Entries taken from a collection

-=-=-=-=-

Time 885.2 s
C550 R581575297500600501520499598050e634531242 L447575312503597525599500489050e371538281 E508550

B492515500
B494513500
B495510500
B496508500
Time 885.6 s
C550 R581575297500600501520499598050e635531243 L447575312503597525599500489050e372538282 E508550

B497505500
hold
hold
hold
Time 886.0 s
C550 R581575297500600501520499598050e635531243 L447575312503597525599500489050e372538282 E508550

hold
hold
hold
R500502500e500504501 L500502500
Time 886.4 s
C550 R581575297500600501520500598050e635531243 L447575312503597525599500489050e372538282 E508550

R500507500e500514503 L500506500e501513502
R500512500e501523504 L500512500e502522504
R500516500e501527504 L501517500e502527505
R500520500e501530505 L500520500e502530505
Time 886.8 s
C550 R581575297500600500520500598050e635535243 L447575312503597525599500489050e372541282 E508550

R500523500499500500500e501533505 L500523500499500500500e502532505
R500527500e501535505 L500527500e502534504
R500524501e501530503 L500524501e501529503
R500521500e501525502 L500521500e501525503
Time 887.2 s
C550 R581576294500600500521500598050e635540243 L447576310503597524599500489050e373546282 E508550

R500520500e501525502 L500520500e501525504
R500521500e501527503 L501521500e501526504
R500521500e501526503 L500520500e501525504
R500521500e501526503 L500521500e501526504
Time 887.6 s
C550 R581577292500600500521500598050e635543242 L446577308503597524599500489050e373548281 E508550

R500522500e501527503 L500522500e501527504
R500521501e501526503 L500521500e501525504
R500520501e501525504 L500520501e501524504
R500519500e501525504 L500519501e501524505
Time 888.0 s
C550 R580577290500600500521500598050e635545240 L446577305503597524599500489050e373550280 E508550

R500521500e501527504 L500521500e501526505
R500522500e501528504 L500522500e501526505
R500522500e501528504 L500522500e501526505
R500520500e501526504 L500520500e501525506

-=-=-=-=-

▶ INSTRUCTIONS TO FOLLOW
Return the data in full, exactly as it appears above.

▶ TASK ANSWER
Time 885.2 s
C550 R581575297500600501520499598050e634531242 L447575312503597525599500489050e371538281 E508550

B492515500
B494513500
B495510500
B496508500
Time 885.6 s
C550 R581575297500600501520499598050e635531243 L447575312503597525599500489050e372538282 E508550

B497505500
hold
hold
hold
Time 886.0 s
C550 R581575297500600501520499598050e635531243 L447575312503597525599500489050e372538282 E508550

hold
hold
hold
R500502500e500504501 L500502500
Time 886.4 s
C550 R581575297500600501520500598050e635531243 L447575312503597525599500489050e372538282 E508550

R500507500e500514503 L500506500e501513502
R500512500e501523504 L500512500e502522504
R500516500e501527504 L501517500e502527505
R500520500e501530505 L500520500e502530505
Time 886.8 s
C550 R581575297500600500520500598050e635535243 L447575312503597525599500489050e372541282 E508550

R500523500499500500500e501533505 L500523500499500500500e502532505
R500527500e501535505 L500527500e502534504
R500524501e501530503 L500524501e501529503
R500521500e501525502 L500521500e501525503
Time 887.2 s
C550 R581576294500600500521500598050e635540243 L447576310503597524599500489050e373546282 E508550

R500520500e501525502 L500520500e501525504
R500521500e501527503 L501521500e501526504
R500521500e501526503 L500520500e501525504
R500521500e501526503 L500521500e501526504
Time 887.6 s
C550 R581577292500600500521500598050e635543242 L446577308503597524599500489050e373548281 E508550

R500522500e501527503 L500522500e501527504
R500521501e501526503 L500521500e501525504
R500520501e501525504 L500520501e501524504
R500519500e501525504 L500519501e501524505
Time 888.0 s
C550 R580577290500600500521500598050e635545240 L446577305503597524599500489050e373550280 E508550

R500521500e501527504 L500521500e501526505
R500522500e501528504 L500522500e501526505
R500522500e501528504 L500522500e501526505
R500520500e501526504 L500520500e501525506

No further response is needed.